The Palestinian Authority mayor of the city of Bidya, near Ariel in central Samaria, was charged with online incitement in an Israeli military court on Wednesday after being arrested on Feb. 19, authorities announced.
The Palestinian, identified in Hebrew media as Zahir Abdelhadi, was detained last month for “serious incitement against the State of Israel, IDF soldiers and security forces,” the Israel Police said in a statement.
Following a “thorough investigation” by officers of the Modi’in Illit police station and the Military Prosecutor’s Office, Abdelhadi was charged with attempting to influence popular opinion in the municipality through posts that “harm the public order.”
Among other incitement, he stands accused of posting “words of praise, sympathy or support for a hostile organization, its actions and its goals.”
Local media reported that Abdelhadi posted a picture of Hamas founder Ahmed Yassin alongside PLO chairman Yasser Arafat with a caption urging unity between the rival Fatah and Hamas terrorist groups.
In addition, during the Hamas-led terrorist attacks in southern Israel on Oct. 7, 2023, he shared a video showing masked and armed terrorists, accompanied by a song in Arabic calling for a “people’s war” against the “enemy.”
The Israel Defense Forces filed 303 indictments for online incitement to terrorism in the Judea and Samaria territories last year, compared to only some 60 to 70 per year before Oct. 7, it revealed in late January.

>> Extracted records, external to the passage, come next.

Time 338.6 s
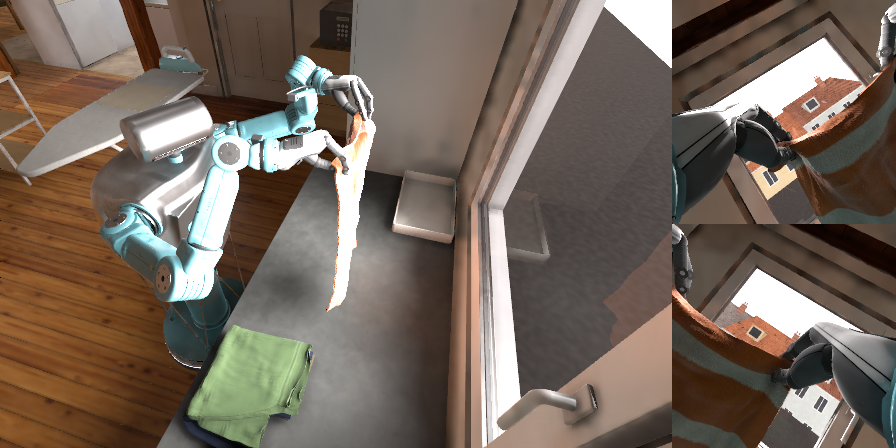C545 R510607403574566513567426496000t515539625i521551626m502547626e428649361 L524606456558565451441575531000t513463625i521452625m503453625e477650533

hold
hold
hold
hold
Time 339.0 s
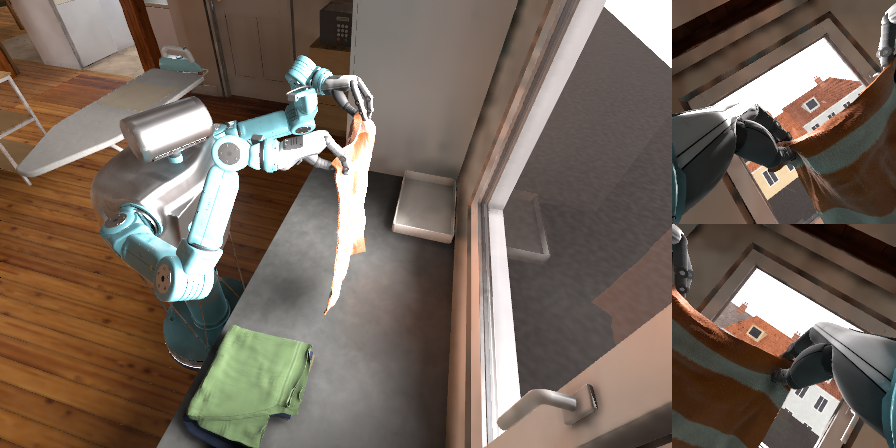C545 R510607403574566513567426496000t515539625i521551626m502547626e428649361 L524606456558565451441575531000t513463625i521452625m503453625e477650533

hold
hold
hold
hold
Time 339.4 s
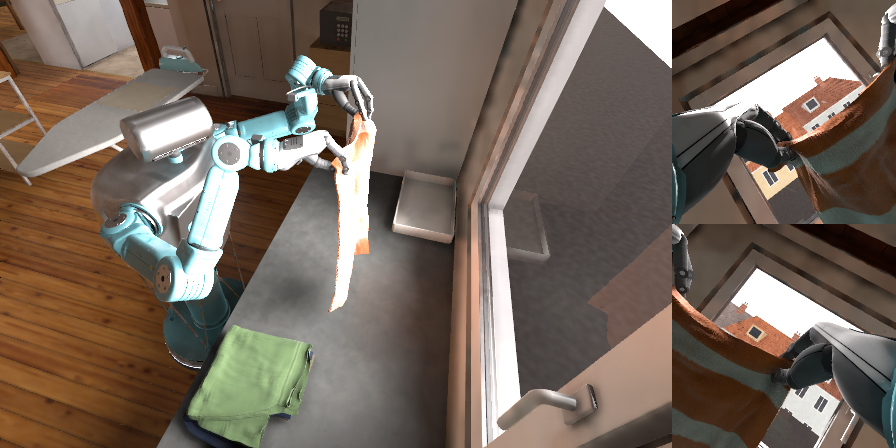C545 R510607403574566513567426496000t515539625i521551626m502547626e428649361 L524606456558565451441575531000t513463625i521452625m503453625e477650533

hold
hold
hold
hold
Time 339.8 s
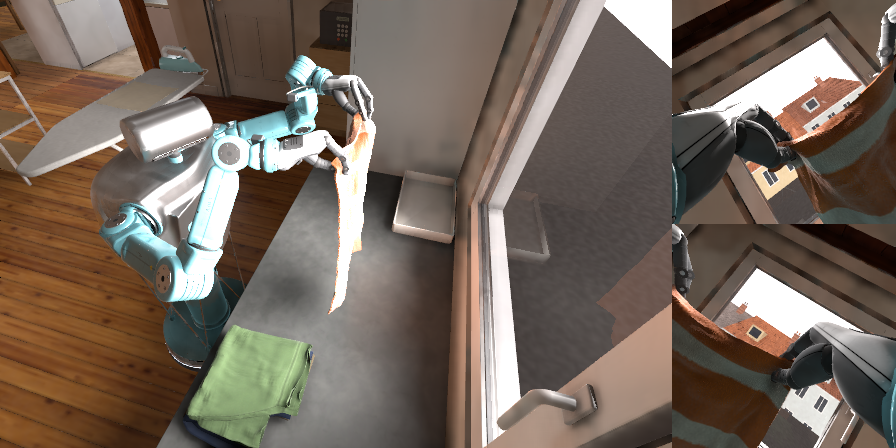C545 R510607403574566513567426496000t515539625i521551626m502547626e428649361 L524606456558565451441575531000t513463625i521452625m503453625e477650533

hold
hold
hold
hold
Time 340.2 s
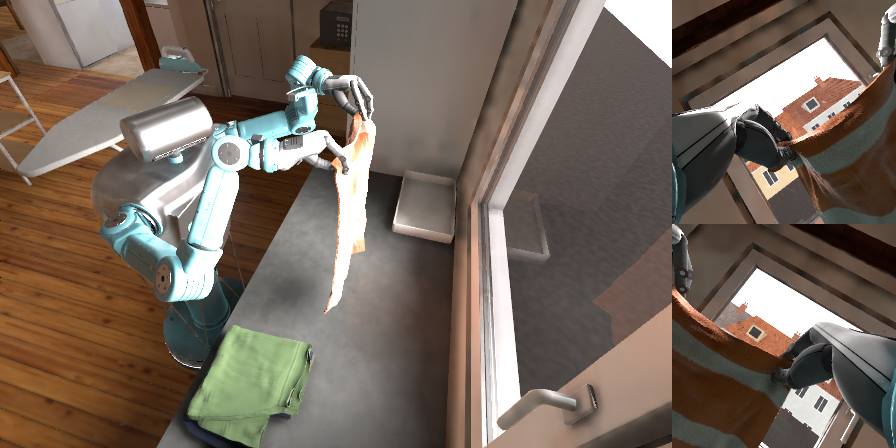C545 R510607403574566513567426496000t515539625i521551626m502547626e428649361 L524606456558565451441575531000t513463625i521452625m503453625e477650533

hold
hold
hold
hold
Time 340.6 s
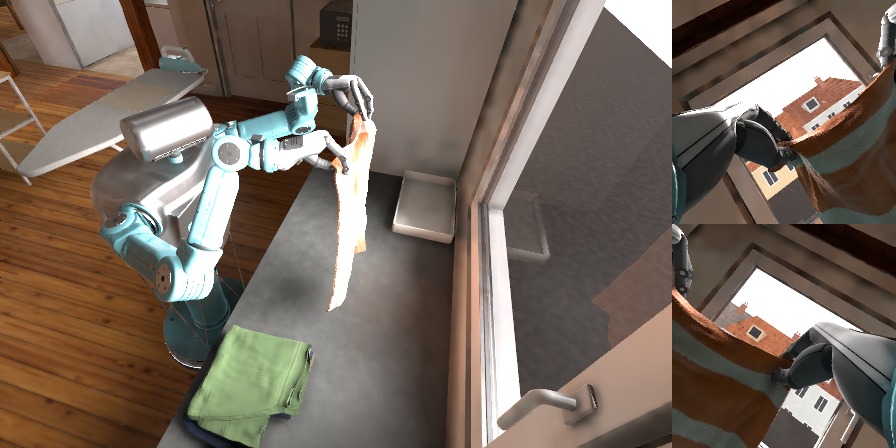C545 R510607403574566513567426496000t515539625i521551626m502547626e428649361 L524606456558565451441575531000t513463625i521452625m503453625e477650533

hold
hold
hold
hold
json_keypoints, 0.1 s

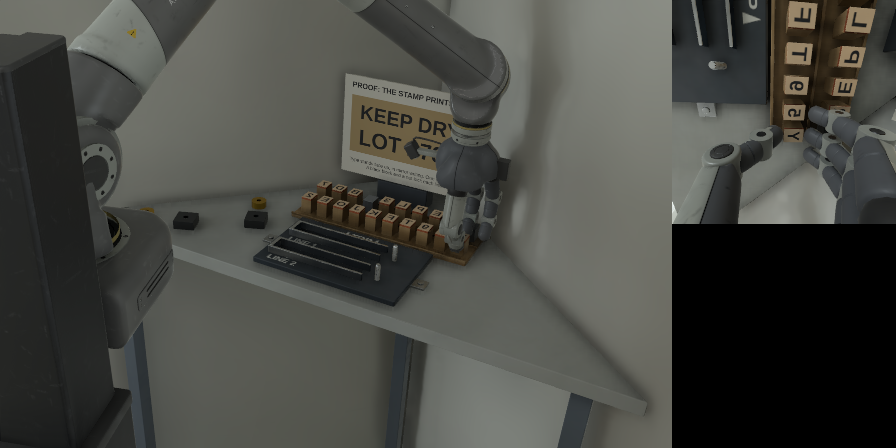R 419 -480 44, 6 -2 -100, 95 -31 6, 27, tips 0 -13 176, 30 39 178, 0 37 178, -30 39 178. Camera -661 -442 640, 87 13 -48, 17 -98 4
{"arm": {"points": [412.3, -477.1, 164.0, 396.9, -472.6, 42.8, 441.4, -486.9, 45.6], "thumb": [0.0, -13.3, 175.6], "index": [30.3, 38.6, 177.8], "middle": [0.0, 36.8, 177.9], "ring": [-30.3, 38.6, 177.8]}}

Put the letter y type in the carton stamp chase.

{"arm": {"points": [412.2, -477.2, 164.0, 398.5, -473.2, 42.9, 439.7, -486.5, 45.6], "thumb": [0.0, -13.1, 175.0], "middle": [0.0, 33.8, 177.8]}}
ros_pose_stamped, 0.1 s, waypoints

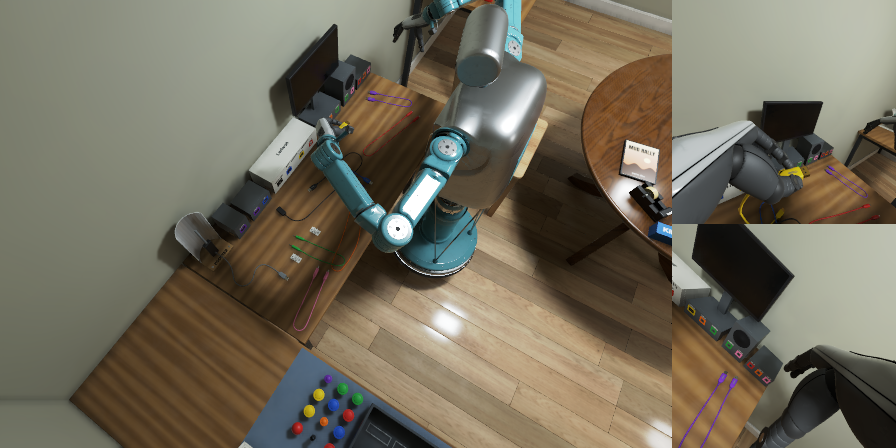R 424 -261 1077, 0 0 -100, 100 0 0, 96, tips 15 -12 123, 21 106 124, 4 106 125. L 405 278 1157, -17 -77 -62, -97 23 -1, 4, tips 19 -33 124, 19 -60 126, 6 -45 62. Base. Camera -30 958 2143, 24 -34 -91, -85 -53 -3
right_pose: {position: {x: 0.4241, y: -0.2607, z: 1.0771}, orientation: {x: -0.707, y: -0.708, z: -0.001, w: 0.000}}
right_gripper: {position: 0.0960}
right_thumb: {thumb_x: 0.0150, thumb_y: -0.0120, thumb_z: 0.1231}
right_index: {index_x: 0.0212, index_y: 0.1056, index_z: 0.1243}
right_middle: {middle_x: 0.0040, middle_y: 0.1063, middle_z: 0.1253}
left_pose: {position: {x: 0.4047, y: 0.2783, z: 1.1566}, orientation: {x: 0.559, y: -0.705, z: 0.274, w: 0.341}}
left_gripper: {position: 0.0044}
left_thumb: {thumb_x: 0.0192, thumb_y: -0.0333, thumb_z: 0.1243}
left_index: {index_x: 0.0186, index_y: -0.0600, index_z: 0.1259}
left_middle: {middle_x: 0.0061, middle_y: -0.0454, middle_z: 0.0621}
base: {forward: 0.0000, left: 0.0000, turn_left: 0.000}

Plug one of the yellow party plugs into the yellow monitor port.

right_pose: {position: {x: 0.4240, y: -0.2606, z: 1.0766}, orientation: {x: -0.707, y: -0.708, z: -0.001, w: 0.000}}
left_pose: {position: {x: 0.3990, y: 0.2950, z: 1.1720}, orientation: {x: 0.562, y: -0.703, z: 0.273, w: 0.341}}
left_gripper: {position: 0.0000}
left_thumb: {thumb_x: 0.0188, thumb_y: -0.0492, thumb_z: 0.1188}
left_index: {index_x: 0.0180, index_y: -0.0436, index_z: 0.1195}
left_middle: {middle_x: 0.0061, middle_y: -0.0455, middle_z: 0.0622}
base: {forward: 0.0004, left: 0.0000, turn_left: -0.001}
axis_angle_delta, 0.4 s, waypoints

A special division was set up under the military’s Central Command to tackle online incitement in the wake of Hamas’s Oct. 7 massacre, Ynet reported. The division is led by members of the Military Prosecution in the Judea and Samaria Division, along with intelligence personnel and operational officers, under OC Central Command Maj. Gen. Avi Bluth.
While Jerusalem’s efforts are bearing fruit with a reported decrease in incitement, this is partly due to Palestinians learning how to word their messages more carefully to avoid legal action, as well as opting for social-media platforms that are more difficult to monitor, an official told Ynet.